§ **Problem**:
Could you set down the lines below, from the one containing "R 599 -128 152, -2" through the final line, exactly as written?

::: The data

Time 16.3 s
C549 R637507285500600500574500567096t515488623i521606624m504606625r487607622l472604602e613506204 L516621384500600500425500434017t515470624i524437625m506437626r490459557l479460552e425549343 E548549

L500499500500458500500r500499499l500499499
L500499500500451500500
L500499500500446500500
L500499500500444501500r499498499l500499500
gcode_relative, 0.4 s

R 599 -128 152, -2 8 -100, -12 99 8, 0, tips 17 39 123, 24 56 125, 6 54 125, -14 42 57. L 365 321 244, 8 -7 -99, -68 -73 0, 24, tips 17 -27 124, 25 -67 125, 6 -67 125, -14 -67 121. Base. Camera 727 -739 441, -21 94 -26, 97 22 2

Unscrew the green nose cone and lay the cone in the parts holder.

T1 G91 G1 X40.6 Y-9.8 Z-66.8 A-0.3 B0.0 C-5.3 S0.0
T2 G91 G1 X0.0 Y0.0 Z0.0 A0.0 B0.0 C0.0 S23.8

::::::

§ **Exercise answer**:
R 599 -128 152, -2 8 -100, -12 99 8, 0, tips 17 39 123, 24 56 125, 6 54 125, -14 42 57. L 365 321 244, 8 -7 -99, -68 -73 0, 24, tips 17 -27 124, 25 -67 125, 6 -67 125, -14 -67 121. Base. Camera 727 -739 441, -21 94 -26, 97 22 2

Unscrew the green nose cone and lay the cone in the parts holder.

T1 G91 G1 X40.6 Y-9.8 Z-66.8 A-0.3 B0.0 C-5.3 S0.0
T2 G91 G1 X0.0 Y0.0 Z0.0 A0.0 B0.0 C0.0 S23.8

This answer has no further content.